If we look at Day 3 alone:
– UP Demand = 35,000 MW
– TN Demand = 15,500 MW
– Total Peak Demand (National) on Day 3 = 35,000 MW + 15,500 MW = 50,500 MW
On this particular day, the national grid needs to supply 50,500 MW. However, using the average method across the week, the coincident demand estimate is 39,572 MW. The shortfall during the real peak is:
– Shortfall = 50,500 MW – 39,572 MW = 10,928 MW
Impact of Over-Simplification
Due to the averaging approach, the methodology suggests that 39,572 MW is the required capacity at the national level, which does not account for the actual peak demand of 50,500 MW on Day 3. As a result, there is a shortfall of 10,928 MW during the heatwave. If the system is planned based on the average, there would be insufficient capacity to meet the peak demand during such extreme periods, leading to potential grid stress or power outages in UP.
Above is an example of how oversimplifying with averages can lead to aggregation errors, underestimating actual peak requirements in certain states and risking grid reliability and how regional spikes can be masked by averaging, potentially creating misalignments in the national-level capacity planning.
10. Limited Consideration of Localized Factors: Although historical profiles are used, the methodology may not fully account for future regional developments such as industrial growth, urbanization, or energy policy changes that could significantly affect demand at the state level.
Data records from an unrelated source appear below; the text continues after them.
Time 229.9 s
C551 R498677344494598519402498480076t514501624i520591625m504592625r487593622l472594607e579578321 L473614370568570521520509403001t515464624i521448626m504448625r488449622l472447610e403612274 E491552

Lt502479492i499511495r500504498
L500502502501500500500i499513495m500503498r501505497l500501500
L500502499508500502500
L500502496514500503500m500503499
These localized factors might introduce aggregation errors when combining state-level data into national estimates.
Conclusion:
The proposed methodology for assessing the capacity credit of generation resources and determining coincident peak requirements is robust and scientifically grounded, particularly in addressing the variability of VREs and makes reasonable efforts to reduce aggregation errors. However, it introduces significant complexity and demands substantial technical resources, which might pose challenges for utilities with limited expertise and there remain potential issues with under- or overestimation due to reliance on averaging, coincident peak focus, and uniform capacity crediting across diverse state energy profiles. Balancing accuracy with simplicity should be a key consideration in the further refinement of this methodology.
Disclaimer: Views are personal and do not reflect of any institution of organisation associated.